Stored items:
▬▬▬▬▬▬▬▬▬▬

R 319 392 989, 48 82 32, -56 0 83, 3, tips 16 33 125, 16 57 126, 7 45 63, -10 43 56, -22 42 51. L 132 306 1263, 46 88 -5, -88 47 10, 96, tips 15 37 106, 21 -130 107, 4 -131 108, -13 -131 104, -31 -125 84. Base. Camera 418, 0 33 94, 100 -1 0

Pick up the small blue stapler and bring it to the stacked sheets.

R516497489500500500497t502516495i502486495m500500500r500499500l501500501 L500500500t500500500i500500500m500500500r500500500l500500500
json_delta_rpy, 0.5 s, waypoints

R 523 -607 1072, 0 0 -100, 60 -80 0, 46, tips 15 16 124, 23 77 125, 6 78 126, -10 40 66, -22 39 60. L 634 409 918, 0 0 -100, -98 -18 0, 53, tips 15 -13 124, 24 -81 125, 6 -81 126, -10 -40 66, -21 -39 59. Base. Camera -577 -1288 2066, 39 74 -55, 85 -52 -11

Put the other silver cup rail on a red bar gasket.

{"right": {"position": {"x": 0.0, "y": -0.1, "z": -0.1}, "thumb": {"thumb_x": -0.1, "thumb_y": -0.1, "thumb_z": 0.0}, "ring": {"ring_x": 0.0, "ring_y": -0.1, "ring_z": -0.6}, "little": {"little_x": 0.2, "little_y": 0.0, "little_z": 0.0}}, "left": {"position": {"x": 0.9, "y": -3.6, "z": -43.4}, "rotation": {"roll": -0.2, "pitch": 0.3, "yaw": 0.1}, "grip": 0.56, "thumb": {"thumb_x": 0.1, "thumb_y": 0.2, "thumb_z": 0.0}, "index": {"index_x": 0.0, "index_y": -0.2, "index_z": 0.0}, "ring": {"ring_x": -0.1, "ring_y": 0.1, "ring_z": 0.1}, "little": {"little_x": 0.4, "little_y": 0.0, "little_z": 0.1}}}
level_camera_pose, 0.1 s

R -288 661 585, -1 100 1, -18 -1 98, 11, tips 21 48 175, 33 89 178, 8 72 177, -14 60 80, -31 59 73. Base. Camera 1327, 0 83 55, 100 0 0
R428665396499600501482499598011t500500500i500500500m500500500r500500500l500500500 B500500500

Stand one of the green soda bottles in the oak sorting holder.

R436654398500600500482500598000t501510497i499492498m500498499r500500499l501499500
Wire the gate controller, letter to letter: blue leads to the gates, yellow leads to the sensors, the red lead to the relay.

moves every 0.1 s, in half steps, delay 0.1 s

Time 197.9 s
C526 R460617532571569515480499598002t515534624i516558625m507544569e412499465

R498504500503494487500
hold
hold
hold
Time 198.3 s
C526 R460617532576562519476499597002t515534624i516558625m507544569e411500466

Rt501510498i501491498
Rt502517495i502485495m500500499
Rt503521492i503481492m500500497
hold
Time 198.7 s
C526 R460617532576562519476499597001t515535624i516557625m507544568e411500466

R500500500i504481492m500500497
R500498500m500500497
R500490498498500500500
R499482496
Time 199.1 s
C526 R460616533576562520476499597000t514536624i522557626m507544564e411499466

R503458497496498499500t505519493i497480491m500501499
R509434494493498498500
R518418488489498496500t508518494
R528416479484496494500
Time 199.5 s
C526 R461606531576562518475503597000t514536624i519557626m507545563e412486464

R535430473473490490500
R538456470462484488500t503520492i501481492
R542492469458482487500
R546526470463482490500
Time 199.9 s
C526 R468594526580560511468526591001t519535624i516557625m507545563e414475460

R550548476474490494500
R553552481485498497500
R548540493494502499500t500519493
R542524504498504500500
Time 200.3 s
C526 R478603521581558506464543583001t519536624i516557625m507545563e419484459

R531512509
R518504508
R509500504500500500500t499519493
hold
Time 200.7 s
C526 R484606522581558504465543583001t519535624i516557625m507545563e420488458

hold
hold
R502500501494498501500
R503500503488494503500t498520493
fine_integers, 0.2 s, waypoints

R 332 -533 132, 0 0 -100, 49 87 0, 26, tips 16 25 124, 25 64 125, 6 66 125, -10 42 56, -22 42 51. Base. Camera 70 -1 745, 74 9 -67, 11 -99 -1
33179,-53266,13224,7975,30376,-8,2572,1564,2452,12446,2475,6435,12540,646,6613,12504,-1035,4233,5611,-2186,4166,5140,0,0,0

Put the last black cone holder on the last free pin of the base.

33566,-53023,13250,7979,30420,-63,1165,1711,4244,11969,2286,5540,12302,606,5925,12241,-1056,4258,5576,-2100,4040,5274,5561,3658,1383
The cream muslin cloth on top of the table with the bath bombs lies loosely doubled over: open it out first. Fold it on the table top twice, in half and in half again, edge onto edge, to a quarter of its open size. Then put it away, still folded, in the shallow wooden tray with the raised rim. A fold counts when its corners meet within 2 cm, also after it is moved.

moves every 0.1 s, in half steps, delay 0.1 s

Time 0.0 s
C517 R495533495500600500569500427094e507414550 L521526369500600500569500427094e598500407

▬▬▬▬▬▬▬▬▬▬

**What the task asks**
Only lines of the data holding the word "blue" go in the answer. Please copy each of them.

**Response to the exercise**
Pick up the small blue stapler and bring it to the stacked sheets.
Wire the gate controller, letter to letter: blue leads to the gates, yellow leads to the sensors, the red lead to the relay.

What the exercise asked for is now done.